Boo Williams, "Rocking Chairs"

Boo Williams had been involved in Chicago's house music scene since 1981, putting out dozens of releases on stalwart labels Peacefrog, Cajual, and Rush Hour. His latest 12", The Shocker is the first for fledgling London label White Jail. The B2, "Rocking Chair," is a rolling medley of chord stabs, key solos and drums. The kick hat and snare soak into sustained strings, keeping things lush within Williams' classic Chicago sound.

Appears In The Mix: 04:52 - 10:35

Boo Williams' The Shocker is available on vinyl from White Jail.


Bambounou, "Each Other"

"Each Other" is the centerpiece of Parisian producer Jeremy Guindo's latest LP, Centrum. The album's theme isn't exactly optimistic — he describes his second full-length as a soundtrack to Earth's dystopic future — and these six minutes of techno at its core is as dark and dangerous as it gets. "Each Other" is perfect for a landscape scattered with abandoned warehouses.

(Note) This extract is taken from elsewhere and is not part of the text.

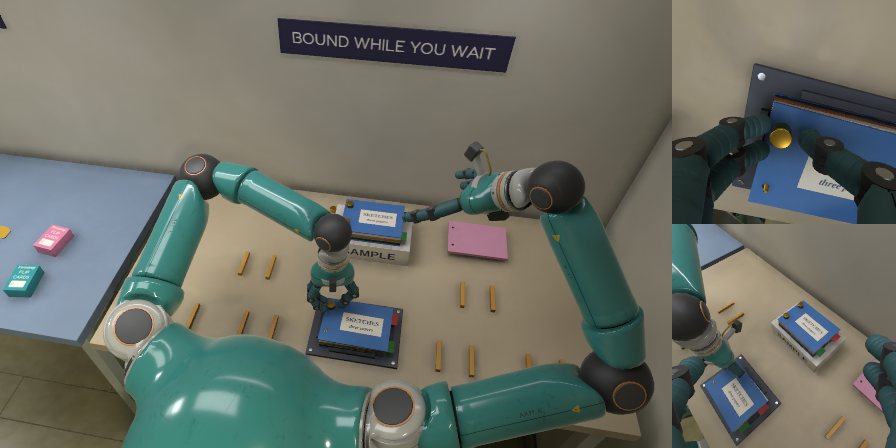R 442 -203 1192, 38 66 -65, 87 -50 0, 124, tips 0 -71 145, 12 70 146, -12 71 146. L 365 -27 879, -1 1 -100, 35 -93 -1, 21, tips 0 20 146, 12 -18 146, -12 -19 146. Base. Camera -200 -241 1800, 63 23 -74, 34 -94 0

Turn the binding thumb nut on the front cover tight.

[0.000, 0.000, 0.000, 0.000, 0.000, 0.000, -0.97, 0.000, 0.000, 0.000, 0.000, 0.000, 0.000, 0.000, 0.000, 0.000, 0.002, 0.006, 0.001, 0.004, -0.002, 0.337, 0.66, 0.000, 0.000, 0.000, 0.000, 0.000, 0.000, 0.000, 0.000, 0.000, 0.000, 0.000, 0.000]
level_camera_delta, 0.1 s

Appears In The Mix: 10:36 - 15:15

Centrum is out now on 50Weapons.


Pearson Sound, "Rubber Tree"

David Kennedy, the Hessle Audio boss who records as Pearson Sound, has made a career of testing the limits of what can work as dance music. His rhythms have rarely taken the path of least resistance, and that remains the case on his upcoming self-titled full-length. "Rubber Tree," the album's finale and banger of the bunch, is a skeletal assembly of drum machines clattering away in perfect lockstep.

Appears In The Mix: 15:16 - 19:10

Pearson Sound is due out March 9 on Hessle Audio.


Jlin, "Expand"

Footwork, the high-energy house music famous for its namesake dance, has been wanting for a leading lady since its global breakthrough in 2010. Enter Jlin, a Gary, Indiana, producer who will release her debut full-length, Dark Energy, later this month. The album's first single, "Expand" (which features experimental producer Holly Herndon on vocals), is a lush twist on footwork's minimalist framework.

Appears In The Mix: 19:11 - 22:43

Dark Energy is due out March 23 on Planet Mu.